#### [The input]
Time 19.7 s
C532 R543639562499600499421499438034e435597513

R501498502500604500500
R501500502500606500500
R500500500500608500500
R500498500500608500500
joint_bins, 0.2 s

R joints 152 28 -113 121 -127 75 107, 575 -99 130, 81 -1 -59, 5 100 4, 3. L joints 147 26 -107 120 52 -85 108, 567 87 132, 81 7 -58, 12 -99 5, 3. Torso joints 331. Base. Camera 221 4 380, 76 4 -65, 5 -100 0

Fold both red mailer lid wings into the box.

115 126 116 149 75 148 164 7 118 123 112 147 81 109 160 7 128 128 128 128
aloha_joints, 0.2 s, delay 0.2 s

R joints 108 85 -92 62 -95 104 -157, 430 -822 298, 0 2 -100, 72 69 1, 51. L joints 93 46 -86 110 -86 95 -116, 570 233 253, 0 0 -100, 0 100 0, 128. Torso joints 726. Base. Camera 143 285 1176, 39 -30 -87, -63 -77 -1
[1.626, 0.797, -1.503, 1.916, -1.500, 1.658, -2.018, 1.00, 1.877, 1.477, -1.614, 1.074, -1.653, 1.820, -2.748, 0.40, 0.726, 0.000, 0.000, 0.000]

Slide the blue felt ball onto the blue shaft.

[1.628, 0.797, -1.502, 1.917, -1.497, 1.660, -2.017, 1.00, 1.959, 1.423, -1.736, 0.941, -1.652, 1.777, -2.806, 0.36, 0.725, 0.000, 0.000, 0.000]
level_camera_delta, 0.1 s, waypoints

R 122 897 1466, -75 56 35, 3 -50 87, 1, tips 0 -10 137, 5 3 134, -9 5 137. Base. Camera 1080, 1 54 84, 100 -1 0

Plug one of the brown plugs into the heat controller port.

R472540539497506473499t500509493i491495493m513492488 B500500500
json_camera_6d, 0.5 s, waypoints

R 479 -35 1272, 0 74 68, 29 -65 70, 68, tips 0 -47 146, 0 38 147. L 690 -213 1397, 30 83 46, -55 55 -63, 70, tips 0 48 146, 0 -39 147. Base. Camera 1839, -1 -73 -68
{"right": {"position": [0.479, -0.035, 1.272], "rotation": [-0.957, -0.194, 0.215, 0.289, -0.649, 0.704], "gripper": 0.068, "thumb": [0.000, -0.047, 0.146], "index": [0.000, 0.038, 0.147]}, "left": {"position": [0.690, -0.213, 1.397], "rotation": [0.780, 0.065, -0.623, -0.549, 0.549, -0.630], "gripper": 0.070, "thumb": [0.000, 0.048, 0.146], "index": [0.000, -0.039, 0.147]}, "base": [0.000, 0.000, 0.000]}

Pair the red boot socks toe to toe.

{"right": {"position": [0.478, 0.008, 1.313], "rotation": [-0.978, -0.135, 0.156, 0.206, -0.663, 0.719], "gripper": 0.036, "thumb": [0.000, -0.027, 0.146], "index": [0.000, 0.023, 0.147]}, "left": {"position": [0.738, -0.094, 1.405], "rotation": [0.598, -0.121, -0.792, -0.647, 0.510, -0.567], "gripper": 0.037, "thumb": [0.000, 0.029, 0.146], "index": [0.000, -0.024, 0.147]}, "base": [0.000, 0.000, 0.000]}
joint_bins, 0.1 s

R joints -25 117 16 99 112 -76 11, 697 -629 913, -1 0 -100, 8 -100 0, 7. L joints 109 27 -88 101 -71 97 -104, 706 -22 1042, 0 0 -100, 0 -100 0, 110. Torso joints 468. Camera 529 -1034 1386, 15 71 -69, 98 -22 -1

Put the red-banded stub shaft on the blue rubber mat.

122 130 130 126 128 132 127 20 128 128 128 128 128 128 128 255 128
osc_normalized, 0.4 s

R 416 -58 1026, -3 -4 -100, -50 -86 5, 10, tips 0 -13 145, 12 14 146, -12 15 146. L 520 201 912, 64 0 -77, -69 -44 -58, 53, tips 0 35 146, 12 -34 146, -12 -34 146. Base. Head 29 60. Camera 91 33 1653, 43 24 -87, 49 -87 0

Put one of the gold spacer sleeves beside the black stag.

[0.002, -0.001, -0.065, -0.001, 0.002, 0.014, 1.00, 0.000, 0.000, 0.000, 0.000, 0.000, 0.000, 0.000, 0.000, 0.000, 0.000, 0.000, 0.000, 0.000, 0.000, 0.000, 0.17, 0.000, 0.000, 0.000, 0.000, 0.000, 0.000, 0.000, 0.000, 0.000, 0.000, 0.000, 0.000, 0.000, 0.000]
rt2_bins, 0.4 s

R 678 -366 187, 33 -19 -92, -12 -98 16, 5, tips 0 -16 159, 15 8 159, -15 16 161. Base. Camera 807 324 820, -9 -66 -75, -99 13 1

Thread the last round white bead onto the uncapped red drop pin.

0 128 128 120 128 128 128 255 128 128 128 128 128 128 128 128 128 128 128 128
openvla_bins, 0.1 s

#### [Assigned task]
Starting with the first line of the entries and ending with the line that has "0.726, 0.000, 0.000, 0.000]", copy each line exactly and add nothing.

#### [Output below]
Time 19.7 s
C532 R543639562499600499421499438034e435597513

R501498502500604500500
R501500502500606500500
R500500500500608500500
R500498500500608500500
joint_bins, 0.2 s

R joints 152 28 -113 121 -127 75 107, 575 -99 130, 81 -1 -59, 5 100 4, 3. L joints 147 26 -107 120 52 -85 108, 567 87 132, 81 7 -58, 12 -99 5, 3. Torso joints 331. Base. Camera 221 4 380, 76 4 -65, 5 -100 0

Fold both red mailer lid wings into the box.

115 126 116 149 75 148 164 7 118 123 112 147 81 109 160 7 128 128 128 128
aloha_joints, 0.2 s, delay 0.2 s

R joints 108 85 -92 62 -95 104 -157, 430 -822 298, 0 2 -100, 72 69 1, 51. L joints 93 46 -86 110 -86 95 -116, 570 233 253, 0 0 -100, 0 100 0, 128. Torso joints 726. Base. Camera 143 285 1176, 39 -30 -87, -63 -77 -1
[1.626, 0.797, -1.503, 1.916, -1.500, 1.658, -2.018, 1.00, 1.877, 1.477, -1.614, 1.074, -1.653, 1.820, -2.748, 0.40, 0.726, 0.000, 0.000, 0.000]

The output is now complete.